Solved – Randomizing Class Labels during classification to asses the feature selection results

classificationfeature selectionmachine learningpermutation-testregression-strategies

I have a binary classification problem with thousands of variables and less than a hundred data points and class labels. The class is imbalanced (24 positive 51 negative samples). I have selected some of the features using subset selection method. The AUC of classification using XGBOOST feature selection (10 variables) is approximately 85%. Just to make sure that the apparent accuracy is not overstated (biased from overfitting)?, I ran an experiment such that:
I took all the 10 variables as it is and I just randomly shuffle the class labels such that the number of positive samples and negative samples are same. When I run such experiments 1000 times, I get highest AUC of 75% and the average peaks at around 60%.
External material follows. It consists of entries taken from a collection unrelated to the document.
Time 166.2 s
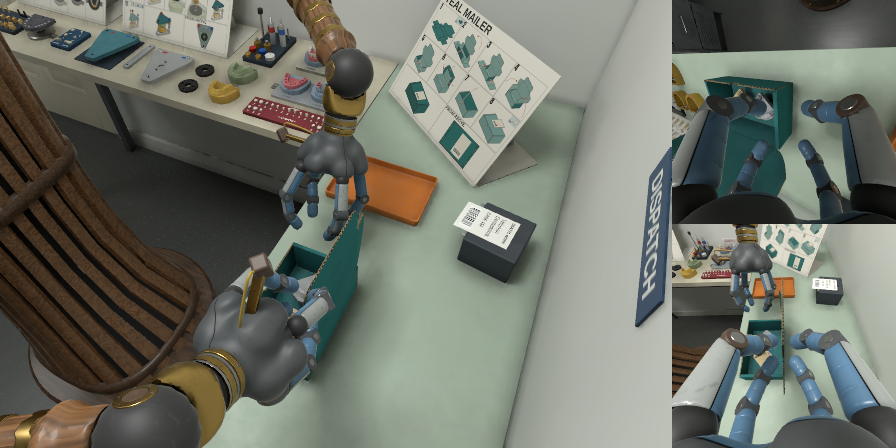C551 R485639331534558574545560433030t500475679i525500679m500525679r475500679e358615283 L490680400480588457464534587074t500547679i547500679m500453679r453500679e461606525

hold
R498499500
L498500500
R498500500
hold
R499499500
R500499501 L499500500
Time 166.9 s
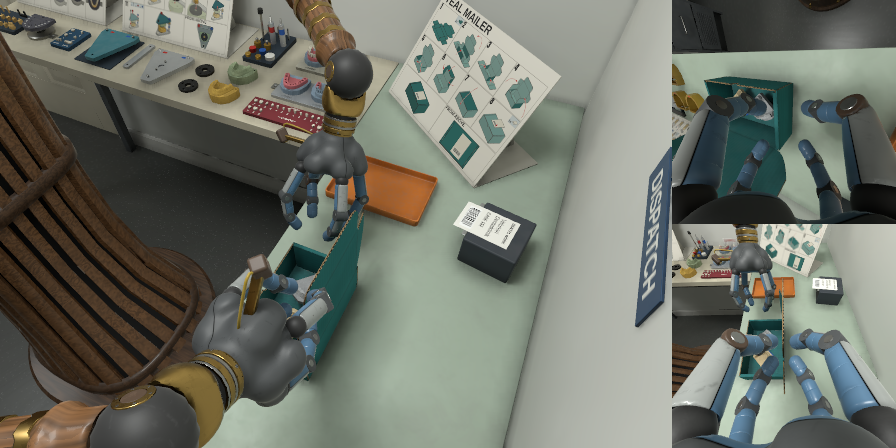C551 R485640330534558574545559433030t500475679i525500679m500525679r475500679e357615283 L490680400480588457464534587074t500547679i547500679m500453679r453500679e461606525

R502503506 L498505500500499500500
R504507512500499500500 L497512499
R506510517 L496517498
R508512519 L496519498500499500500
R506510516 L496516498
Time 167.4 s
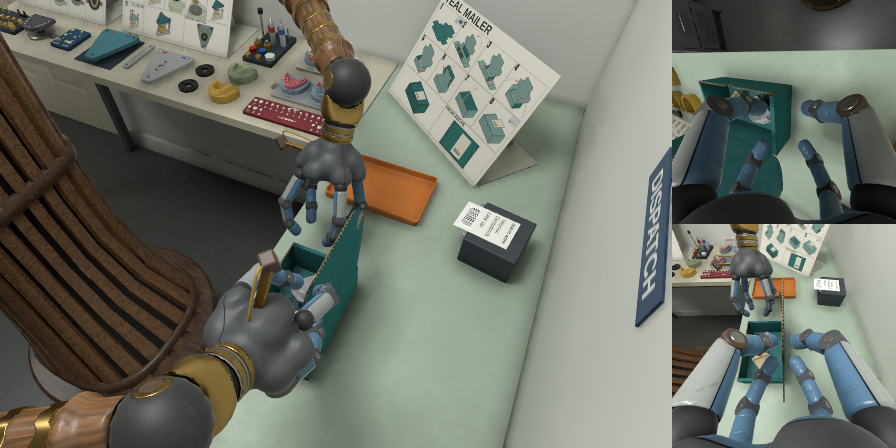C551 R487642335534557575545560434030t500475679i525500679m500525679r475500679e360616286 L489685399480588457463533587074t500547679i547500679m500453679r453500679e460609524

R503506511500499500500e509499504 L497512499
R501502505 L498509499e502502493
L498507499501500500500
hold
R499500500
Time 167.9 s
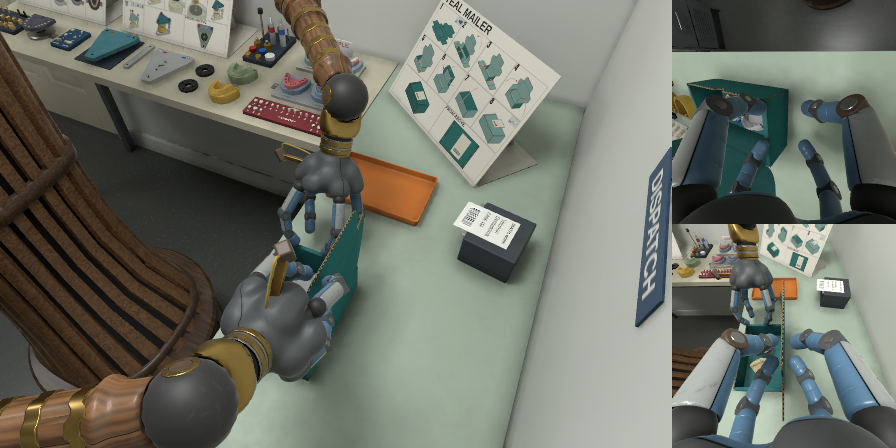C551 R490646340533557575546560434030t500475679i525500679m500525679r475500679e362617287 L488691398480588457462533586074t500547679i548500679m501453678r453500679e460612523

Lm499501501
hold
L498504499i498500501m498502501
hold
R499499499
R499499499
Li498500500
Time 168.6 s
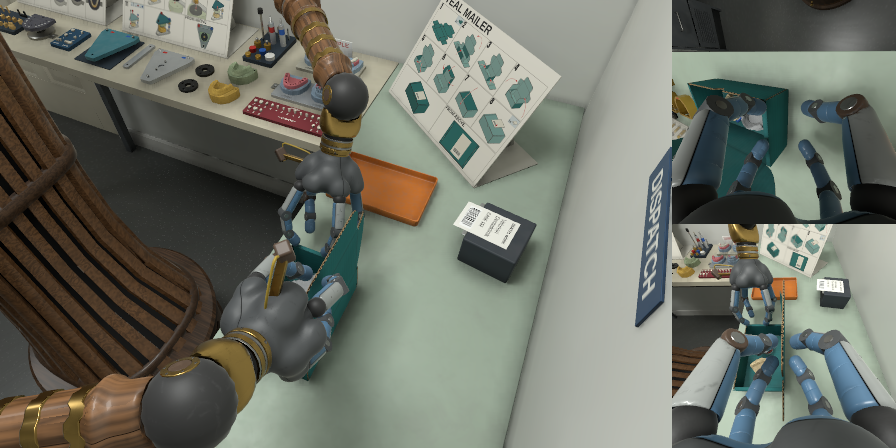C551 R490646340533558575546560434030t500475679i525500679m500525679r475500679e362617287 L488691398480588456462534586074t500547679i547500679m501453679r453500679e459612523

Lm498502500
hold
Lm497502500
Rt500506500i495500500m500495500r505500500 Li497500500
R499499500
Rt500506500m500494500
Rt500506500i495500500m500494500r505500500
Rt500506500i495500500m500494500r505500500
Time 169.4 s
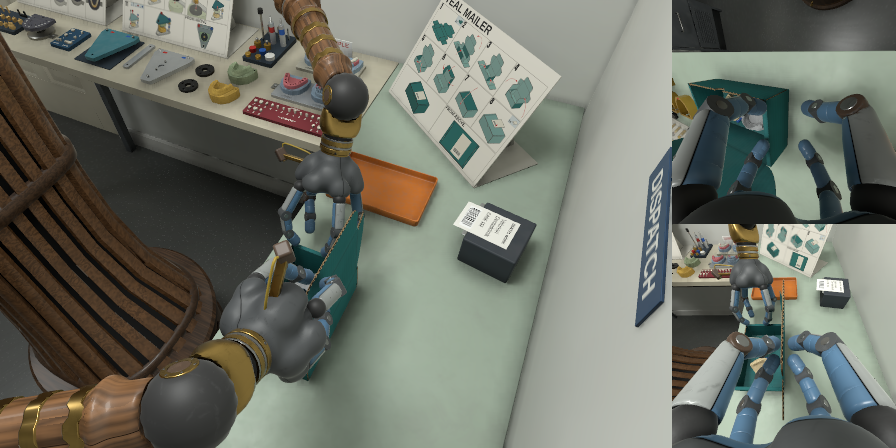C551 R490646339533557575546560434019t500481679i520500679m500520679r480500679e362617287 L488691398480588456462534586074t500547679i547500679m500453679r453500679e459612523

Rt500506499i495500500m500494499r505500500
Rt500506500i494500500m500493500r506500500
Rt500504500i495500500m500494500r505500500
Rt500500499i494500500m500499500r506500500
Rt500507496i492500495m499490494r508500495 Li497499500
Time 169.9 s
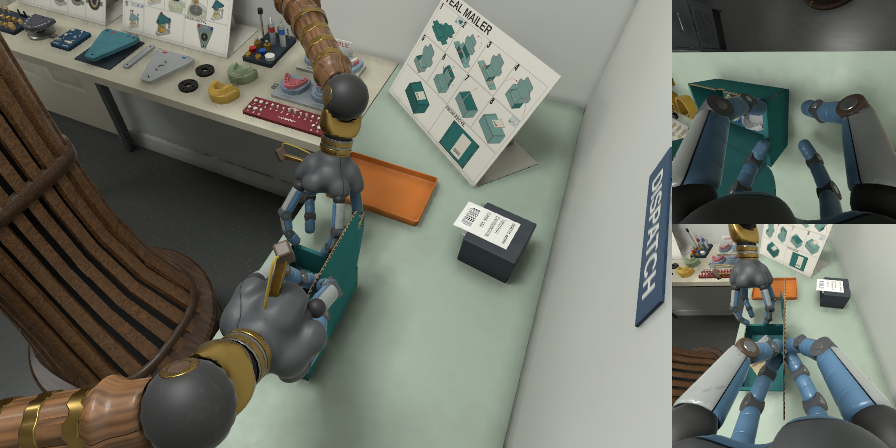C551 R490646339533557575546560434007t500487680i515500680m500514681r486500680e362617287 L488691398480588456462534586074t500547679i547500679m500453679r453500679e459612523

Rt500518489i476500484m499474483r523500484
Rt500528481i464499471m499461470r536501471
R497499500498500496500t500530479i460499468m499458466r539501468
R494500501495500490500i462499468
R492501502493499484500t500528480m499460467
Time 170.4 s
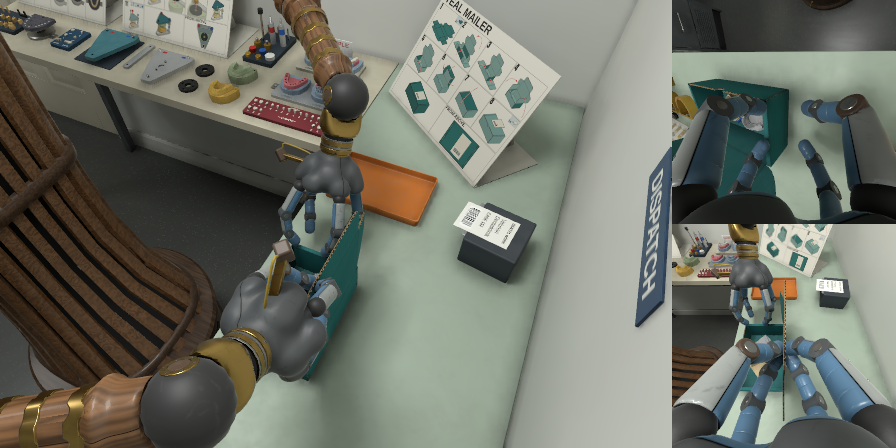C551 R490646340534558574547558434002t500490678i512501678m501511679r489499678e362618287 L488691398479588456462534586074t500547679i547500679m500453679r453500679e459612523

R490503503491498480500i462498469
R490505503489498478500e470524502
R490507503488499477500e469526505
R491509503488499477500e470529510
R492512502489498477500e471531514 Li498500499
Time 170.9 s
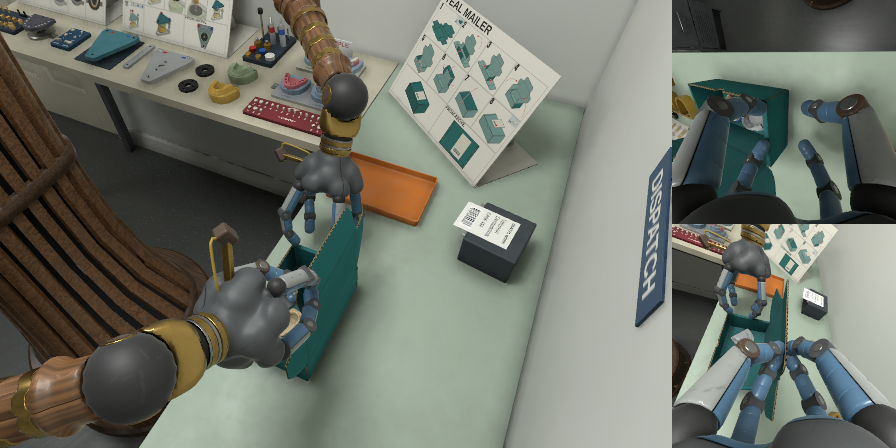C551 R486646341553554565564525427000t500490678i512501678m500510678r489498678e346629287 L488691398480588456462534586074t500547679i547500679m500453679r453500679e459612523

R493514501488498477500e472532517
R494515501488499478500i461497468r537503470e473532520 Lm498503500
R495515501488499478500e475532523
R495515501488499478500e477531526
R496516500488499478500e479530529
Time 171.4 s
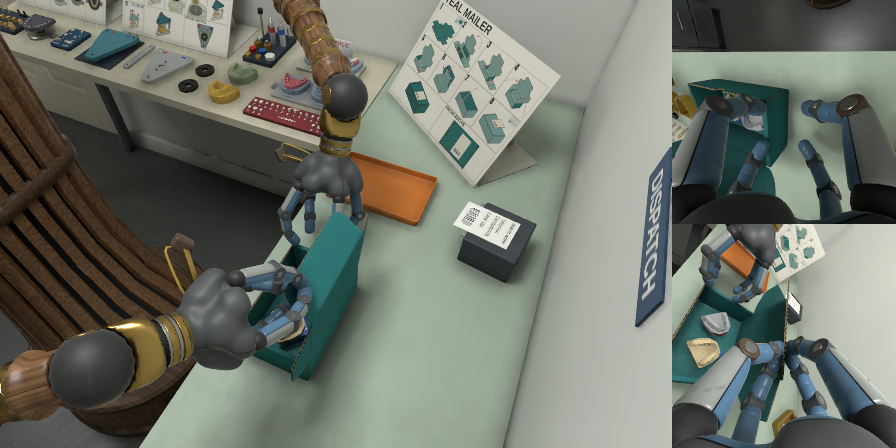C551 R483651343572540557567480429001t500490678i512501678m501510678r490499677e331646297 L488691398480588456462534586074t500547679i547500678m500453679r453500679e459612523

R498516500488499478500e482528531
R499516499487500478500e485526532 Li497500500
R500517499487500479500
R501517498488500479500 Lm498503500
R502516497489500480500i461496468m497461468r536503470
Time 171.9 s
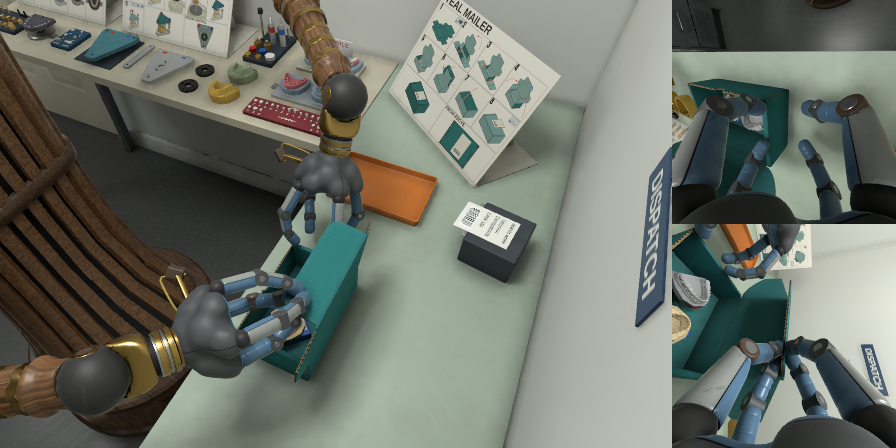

enter image description here

So, my question here is:

  1. When class labels are flipped (permuted) shouldn't the AUC of classification peak at 50%? Is the result shown in the density plot as expected?
  2. I also get the AUC values less than .50 using the following R code using ROCR package:

    predf <- prediction(pred, as.factor(testset$ClassLabels))
    auc.tmp <- performance(predf,"auc")
    aucval <- aucval + as.numeric(auc.tmp@y.values)

I read that it means classification is negative. Can anybody explain in understandable terms, what that means?

Best Answer

"To make sure the results are significant" is not the question to ask. You should ask "is the apparent accuracy overstated (biased from overfitting)?". Your randomization approach exposes the phenomenal amount of bias you would expect given your setup. But you have bigger problems:

  1. Concordance probability ($c$-index; AUROC) is not a classification measure (thank goodness), so your nomenclature needs to be corrected. And it would be better to use a proper accuracy scoring rule, which would be much more sensitive than $c$ (e.g., deviance or Brier score).
  2. Your sample size is inadequate for doing even the most trivial thing: estimating the probability of "positive". The minimum sample size needed to estimate an unknown probability of $\pm 0.1$ margin of error (with 0.95 confidence) is $n=96$. In other words if you just fit a binary logistic model for the probability of positive and included only an intercept, you do not have a sufficient sample size to adequately estimate the intercept with $n=75$.
  3. To expect a sample size that is inadequate for providing the crudest possible summary of tendencies to be able to tell you which features are important and how you should fashion predictions out of them is a big stretch.

The bootstrap is a better way to study the damage caused by the methods you are using.